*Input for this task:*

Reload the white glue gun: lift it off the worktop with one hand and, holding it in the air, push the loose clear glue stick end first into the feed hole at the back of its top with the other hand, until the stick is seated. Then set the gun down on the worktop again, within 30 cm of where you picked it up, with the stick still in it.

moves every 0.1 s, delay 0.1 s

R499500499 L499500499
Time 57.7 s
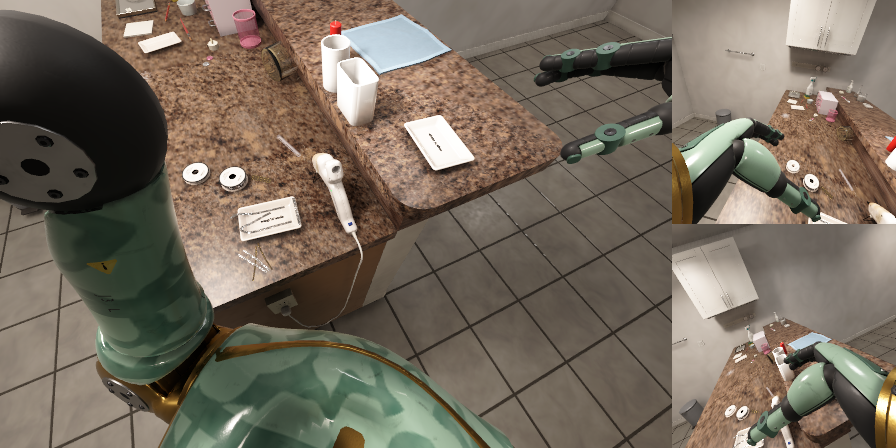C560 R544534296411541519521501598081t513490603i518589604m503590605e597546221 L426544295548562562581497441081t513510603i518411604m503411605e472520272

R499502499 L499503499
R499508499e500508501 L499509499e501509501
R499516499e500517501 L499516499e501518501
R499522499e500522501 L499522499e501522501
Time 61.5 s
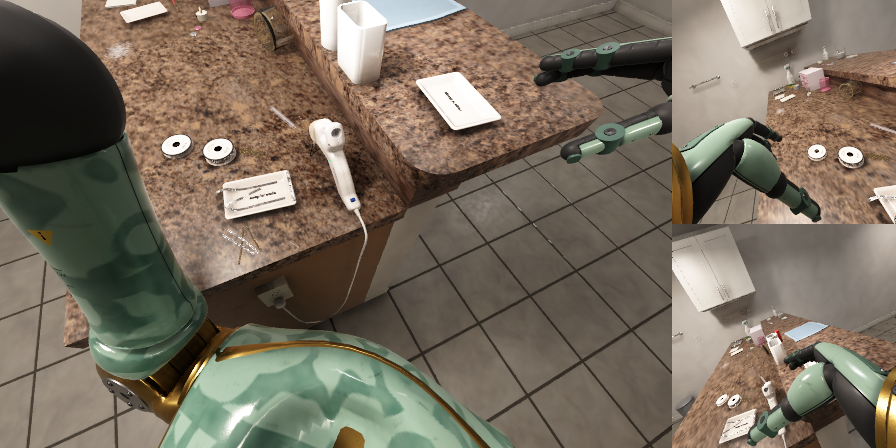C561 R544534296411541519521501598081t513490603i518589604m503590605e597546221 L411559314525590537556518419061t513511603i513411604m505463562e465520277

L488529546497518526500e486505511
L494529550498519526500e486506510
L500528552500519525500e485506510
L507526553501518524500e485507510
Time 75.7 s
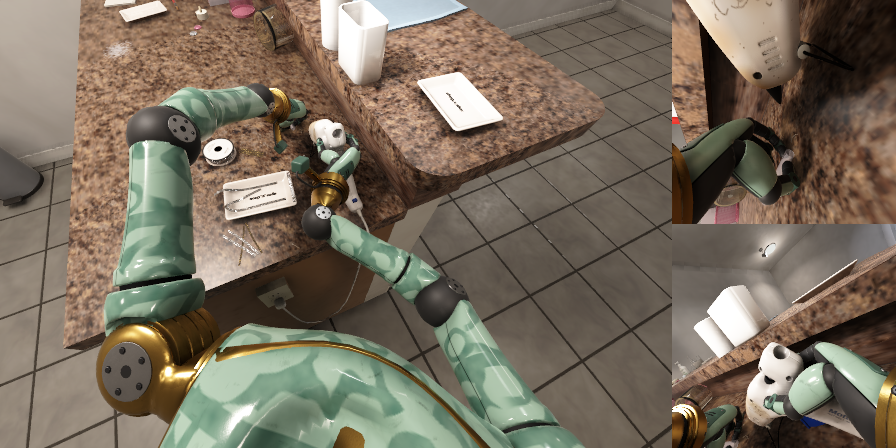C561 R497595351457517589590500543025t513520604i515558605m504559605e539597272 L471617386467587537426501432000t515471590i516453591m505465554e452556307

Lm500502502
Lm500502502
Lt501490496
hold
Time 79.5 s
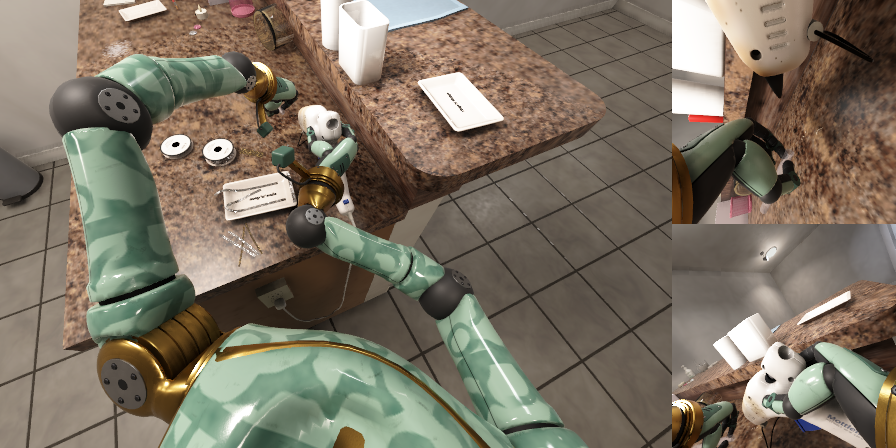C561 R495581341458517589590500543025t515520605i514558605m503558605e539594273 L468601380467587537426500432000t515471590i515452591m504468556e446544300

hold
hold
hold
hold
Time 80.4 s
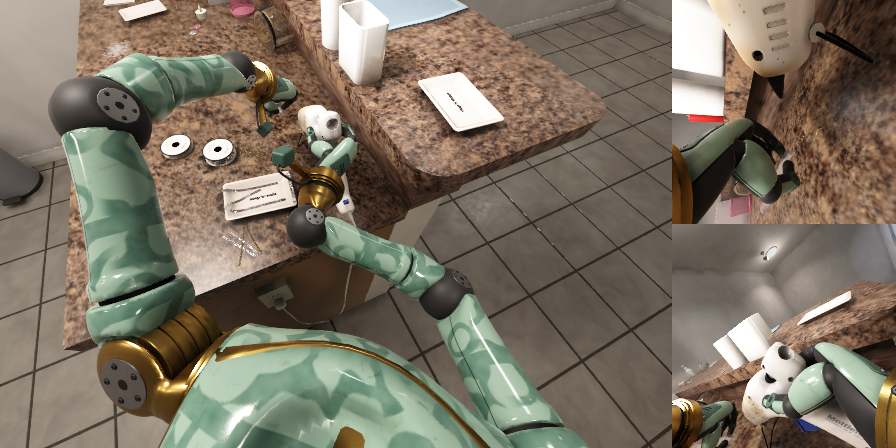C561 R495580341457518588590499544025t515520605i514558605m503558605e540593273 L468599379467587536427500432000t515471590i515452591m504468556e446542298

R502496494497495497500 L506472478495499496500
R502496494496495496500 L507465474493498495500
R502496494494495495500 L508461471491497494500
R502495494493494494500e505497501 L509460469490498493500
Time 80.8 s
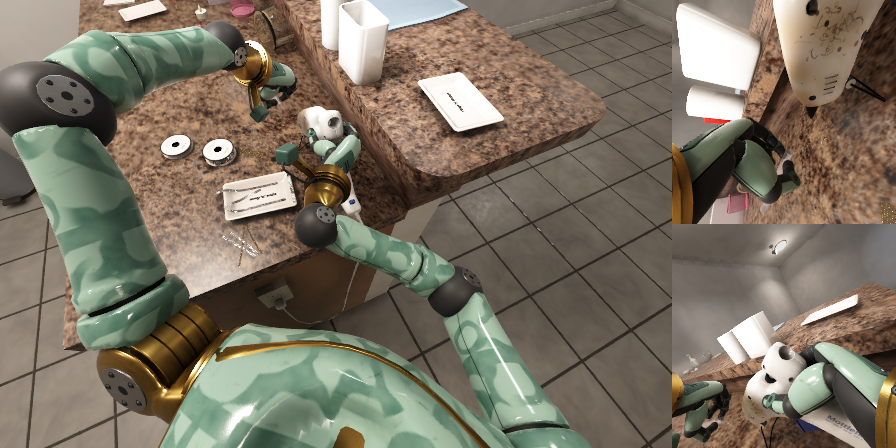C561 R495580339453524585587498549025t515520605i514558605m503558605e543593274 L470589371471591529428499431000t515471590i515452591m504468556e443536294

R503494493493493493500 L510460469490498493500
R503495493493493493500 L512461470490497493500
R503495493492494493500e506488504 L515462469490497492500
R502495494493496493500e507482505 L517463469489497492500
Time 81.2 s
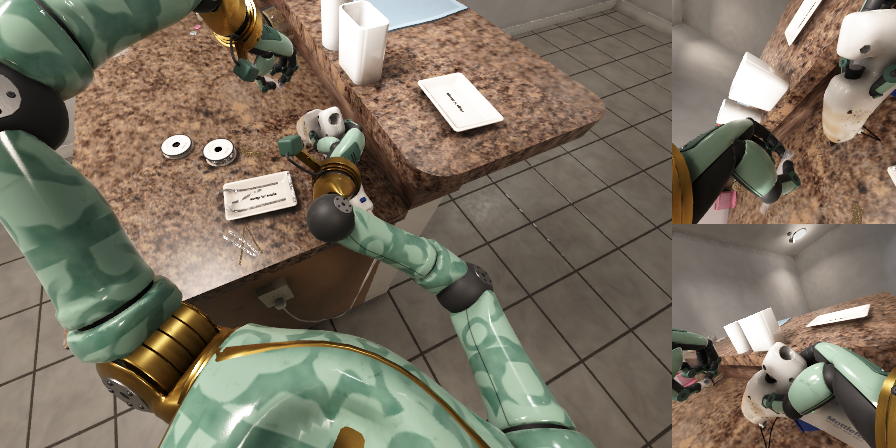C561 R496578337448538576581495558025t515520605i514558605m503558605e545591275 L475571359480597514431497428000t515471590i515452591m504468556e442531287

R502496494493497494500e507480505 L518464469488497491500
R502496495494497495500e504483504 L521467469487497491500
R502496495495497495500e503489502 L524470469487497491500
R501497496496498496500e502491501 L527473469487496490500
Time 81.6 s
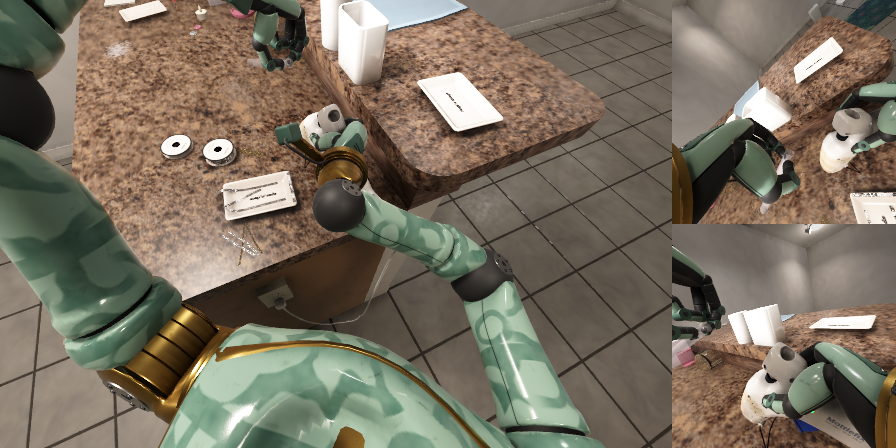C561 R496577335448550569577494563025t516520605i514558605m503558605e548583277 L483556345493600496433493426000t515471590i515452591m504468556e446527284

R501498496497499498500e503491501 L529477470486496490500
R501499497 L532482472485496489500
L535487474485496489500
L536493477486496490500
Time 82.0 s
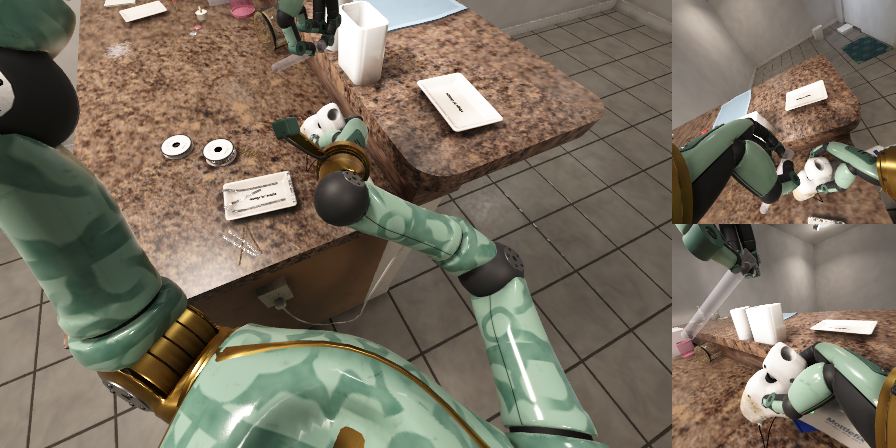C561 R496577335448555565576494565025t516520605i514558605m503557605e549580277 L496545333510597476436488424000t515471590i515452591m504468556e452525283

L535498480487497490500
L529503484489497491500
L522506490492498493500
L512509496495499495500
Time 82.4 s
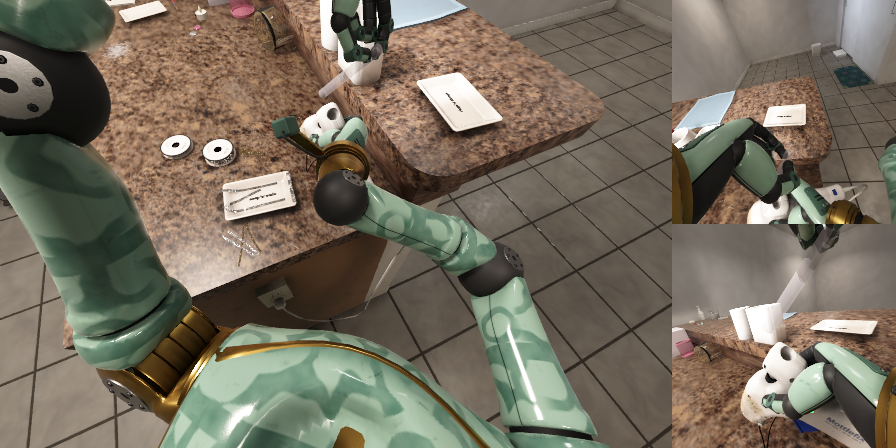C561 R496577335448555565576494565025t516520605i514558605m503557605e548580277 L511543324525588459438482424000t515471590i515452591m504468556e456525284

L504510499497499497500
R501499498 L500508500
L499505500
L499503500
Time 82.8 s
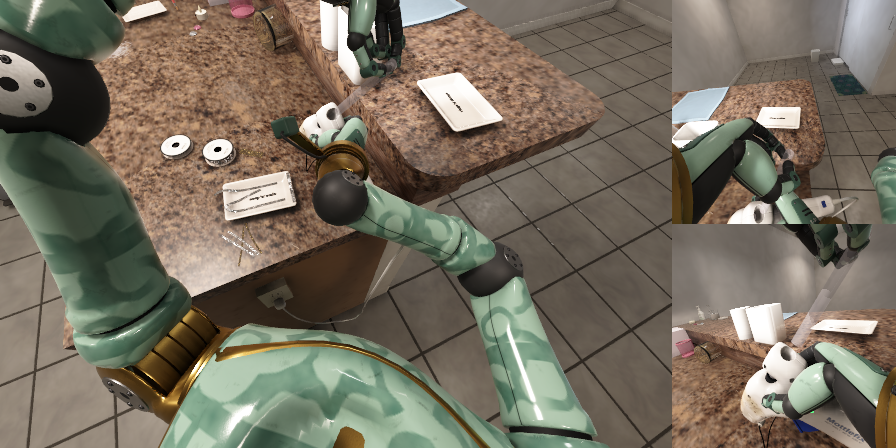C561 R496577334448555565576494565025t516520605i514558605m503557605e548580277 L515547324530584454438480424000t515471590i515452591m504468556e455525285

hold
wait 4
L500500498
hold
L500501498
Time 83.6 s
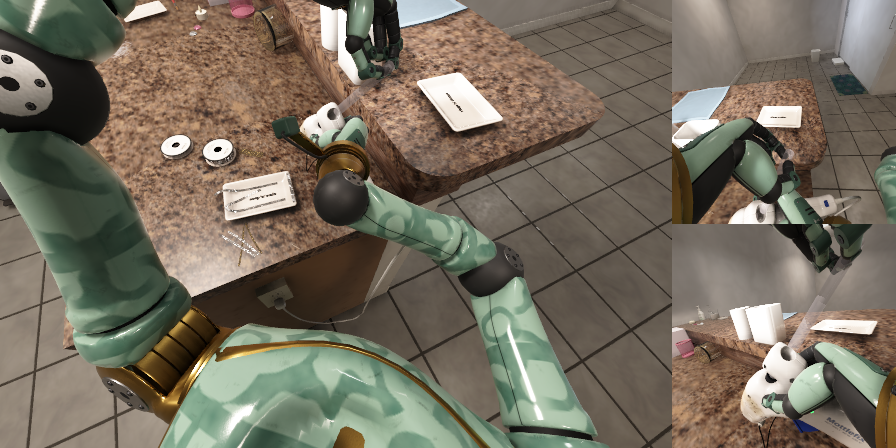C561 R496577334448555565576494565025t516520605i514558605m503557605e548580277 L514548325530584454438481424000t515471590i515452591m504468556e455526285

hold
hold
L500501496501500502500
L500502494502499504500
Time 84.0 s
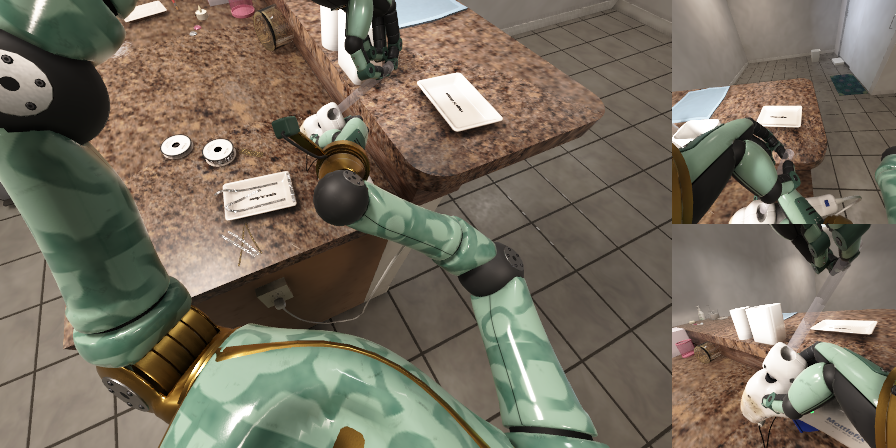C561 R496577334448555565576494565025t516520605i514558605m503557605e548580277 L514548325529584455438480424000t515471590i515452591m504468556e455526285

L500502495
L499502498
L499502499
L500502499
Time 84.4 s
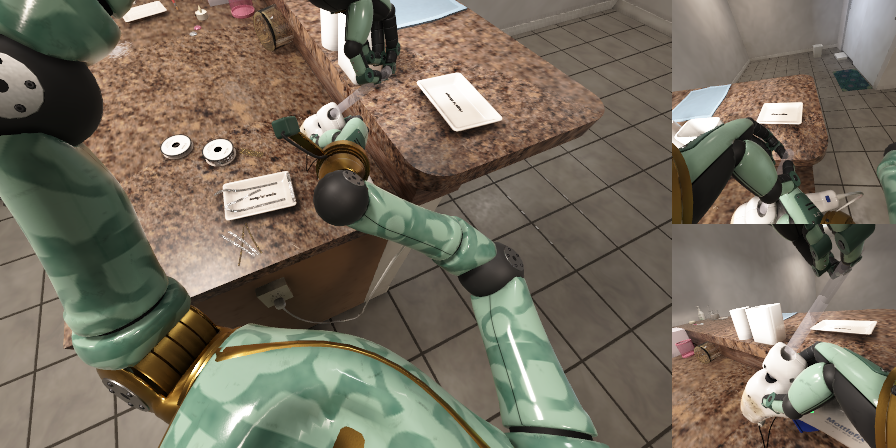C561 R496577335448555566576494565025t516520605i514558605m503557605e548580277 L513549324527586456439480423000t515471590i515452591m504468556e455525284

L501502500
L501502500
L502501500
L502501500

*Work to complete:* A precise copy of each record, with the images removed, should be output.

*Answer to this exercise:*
Reload the white glue gun: lift it off the worktop with one hand and, holding it in the air, push the loose clear glue stick end first into the feed hole at the back of its top with the other hand, until the stick is seated. Then set the gun down on the worktop again, within 30 cm of where you picked it up, with the stick still in it.

moves every 0.1 s, delay 0.1 s

R499500499 L499500499
Time 57.7 s
C560 R544534296411541519521501598081t513490603i518589604m503590605e597546221 L426544295548562562581497441081t513510603i518411604m503411605e472520272

R499502499 L499503499
R499508499e500508501 L499509499e501509501
R499516499e500517501 L499516499e501518501
R499522499e500522501 L499522499e501522501
Time 61.5 s
C561 R544534296411541519521501598081t513490603i518589604m503590605e597546221 L411559314525590537556518419061t513511603i513411604m505463562e465520277

L488529546497518526500e486505511
L494529550498519526500e486506510
L500528552500519525500e485506510
L507526553501518524500e485507510
Time 75.7 s
C561 R497595351457517589590500543025t513520604i515558605m504559605e539597272 L471617386467587537426501432000t515471590i516453591m505465554e452556307

Lm500502502
Lm500502502
Lt501490496
hold
Time 79.5 s
C561 R495581341458517589590500543025t515520605i514558605m503558605e539594273 L468601380467587537426500432000t515471590i515452591m504468556e446544300

hold
hold
hold
hold
Time 80.4 s
C561 R495580341457518588590499544025t515520605i514558605m503558605e540593273 L468599379467587536427500432000t515471590i515452591m504468556e446542298

R502496494497495497500 L506472478495499496500
R502496494496495496500 L507465474493498495500
R502496494494495495500 L508461471491497494500
R502495494493494494500e505497501 L509460469490498493500
Time 80.8 s
C561 R495580339453524585587498549025t515520605i514558605m503558605e543593274 L470589371471591529428499431000t515471590i515452591m504468556e443536294

R503494493493493493500 L510460469490498493500
R503495493493493493500 L512461470490497493500
R503495493492494493500e506488504 L515462469490497492500
R502495494493496493500e507482505 L517463469489497492500
Time 81.2 s
C561 R496578337448538576581495558025t515520605i514558605m503558605e545591275 L475571359480597514431497428000t515471590i515452591m504468556e442531287

R502496494493497494500e507480505 L518464469488497491500
R502496495494497495500e504483504 L521467469487497491500
R502496495495497495500e503489502 L524470469487497491500
R501497496496498496500e502491501 L527473469487496490500
Time 81.6 s
C561 R496577335448550569577494563025t516520605i514558605m503558605e548583277 L483556345493600496433493426000t515471590i515452591m504468556e446527284

R501498496497499498500e503491501 L529477470486496490500
R501499497 L532482472485496489500
L535487474485496489500
L536493477486496490500
Time 82.0 s
C561 R496577335448555565576494565025t516520605i514558605m503557605e549580277 L496545333510597476436488424000t515471590i515452591m504468556e452525283

L535498480487497490500
L529503484489497491500
L522506490492498493500
L512509496495499495500
Time 82.4 s
C561 R496577335448555565576494565025t516520605i514558605m503557605e548580277 L511543324525588459438482424000t515471590i515452591m504468556e456525284

L504510499497499497500
R501499498 L500508500
L499505500
L499503500
Time 82.8 s
C561 R496577334448555565576494565025t516520605i514558605m503557605e548580277 L515547324530584454438480424000t515471590i515452591m504468556e455525285

hold
wait 4
L500500498
hold
L500501498
Time 83.6 s
C561 R496577334448555565576494565025t516520605i514558605m503557605e548580277 L514548325530584454438481424000t515471590i515452591m504468556e455526285

hold
hold
L500501496501500502500
L500502494502499504500
Time 84.0 s
C561 R496577334448555565576494565025t516520605i514558605m503557605e548580277 L514548325529584455438480424000t515471590i515452591m504468556e455526285

L500502495
L499502498
L499502499
L500502499
Time 84.4 s
C561 R496577335448555566576494565025t516520605i514558605m503557605e548580277 L513549324527586456439480423000t515471590i515452591m504468556e455525284

L501502500
L501502500
L502501500
L502501500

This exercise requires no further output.